А слона-то я приметилъ! или Фуй-Шуй. трилогия: RETRO EKTOF / ЧОКНУТЫЕ РУССКИЕ - страница 53



Попа отца – честно говоря – раньше Михейше нравилась. Отец по Михейшиной естествоиспытательской просьбе мог сделать свою задницу то железной, то резиновой.

Михейшин кулачок, тукнув при переусердии в первом случае, мог принести боль обоим, словно при дружественном обмене деревянными палками. А во второй раз кулак игриво отскакивал, будто от большой каучуковой, разделенной на манер апельсиновых долек, боксерской груши.

Был еще вариант с догонялками.

Соль заключалась в том, что одному надо было хотя бы попасть в заднюю цель, а другому вовремя увернуться. Это был самый справедливый вариант, ибо – стоит ли экивокать перед понятным раскладом – Михейша большей частью побеждал.

Этот вариант игры для Михейши заканчивался сладостным удовлетворением от осознания своей ловкоты. Папа, естественно, рыдал от обиды, размазывая ее по физии обеими руками.

Михейша как мог утешал отца. – Да ладно, папа, я пошутил. Сознайся: – тебе же не было больно?

– Как же не больно, сына? Больно. Если тебя так же торкнуть, то что тогда? А ремнем, давай, попробуем. Я ремнем о—го—го как владею! Тогда я тебя прощу.

Такой расклад Михейшу не устраивал.

– А хочешь, я тебе попу подставлю, а ты так же стукни. Только не ремнем, а кулаком, и не изо всех сил. А я не буду увиливать? Давай?

– Уговор.

Удовлетворенный предложением отец шмякал по существуразговора.

Сын, будучи иногда честным мальчиком, не уворачивался, а, напротив, наклонялся и выставлял мишень выше головы.

Позже, скача по овалу, как юная, игривая аренная лошадь и, расставив аэропланом ручонки, кричал:

– А вот и не больно, не больно совсем, а ты хныкал… как малыш!

Остановясь и сверля насмешливые, но добрые отцовские глаза своими:

– Ты притвора, да? Так нечестно!

Мир возвращался на круги своя.

– А знаешь, сын, такую поговорку: если тебя ударят в щеку – подставь другую?

– Не знаю, а зачем так? Разве нельзя дать сдачи?

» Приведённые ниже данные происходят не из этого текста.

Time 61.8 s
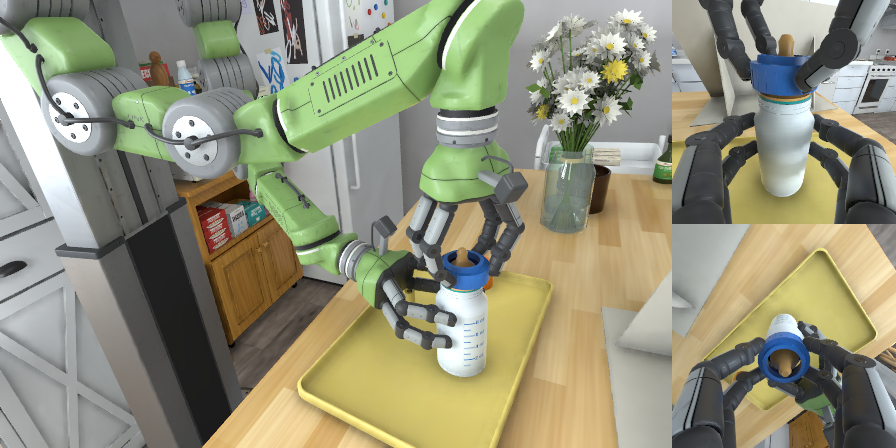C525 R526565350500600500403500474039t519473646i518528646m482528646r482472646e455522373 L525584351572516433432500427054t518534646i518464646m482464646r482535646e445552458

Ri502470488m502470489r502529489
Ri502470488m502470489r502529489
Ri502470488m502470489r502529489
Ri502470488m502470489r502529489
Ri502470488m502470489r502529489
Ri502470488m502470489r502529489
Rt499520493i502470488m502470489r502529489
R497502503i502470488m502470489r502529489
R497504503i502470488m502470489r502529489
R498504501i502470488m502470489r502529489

– По нашей вере нельзя. Это сложно объяснить. Говорят так: зло рождает другое зло… и… словом, получается такая бесконечная лавина, вечная месть, которую не остановишь. А по мне, то я бы тоже ответил. Я бы тоже щеку не подставлял. Тут наша вера хитрит или глубоко ошибается. А еще есть такое у нас: зуб за зуб…

Но тут подошла умная бабушка и, выставляя излишние, непроизвольно женски рвущиеся из нее познания, укоризненно напомнила сыну, что зуб – если что — в переводе с арамейского обозначает достаточно неприличную часть мужского тела, расположенную вовсе не в челюстях. Стратиграфию26 тела с философией кровной мести пришлось прервать.


***


Отец справился с ручником сам.

Очищая от дворовой пыли, по лицу Михейши проползли две соленые, по—детски прозрачные струйки, обещая при продолжении немилостивого отношении родственников залить их в отместку разливанным потопом.

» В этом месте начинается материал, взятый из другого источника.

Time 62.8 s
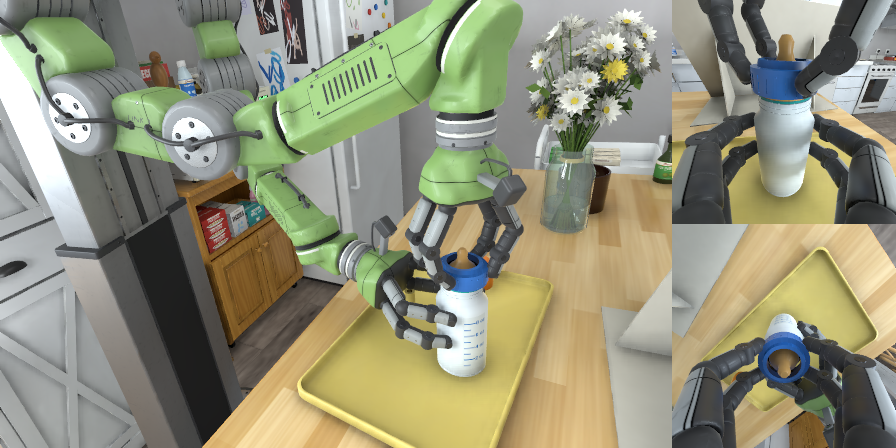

– Что за дождь, а тучек нету! – испугался папа, глянув в небо, где мерцали увлажненные глаза новоявленного Перуна.

Дед Федот с Перуна перетрусил немеряно, и со страху возмездия позволил Михейше крутануть локотник27 полиспаста.

Михейша без краг28 и очков вращать ручку отказался напрочь.

Поверили! Всем известно, что без очков и перчаток ни одно серьезное шоферское дело не творится. Дали все, что было истребовано.

Экипированный по—правильному Михейша крутанул ручку механического прибора. Веревки подобрались, вытянулись в струнку, кол чуть—чуть дрогнул и стал острыми гранями взрезать дерн, норовя выскочить и побить задние стекла авто.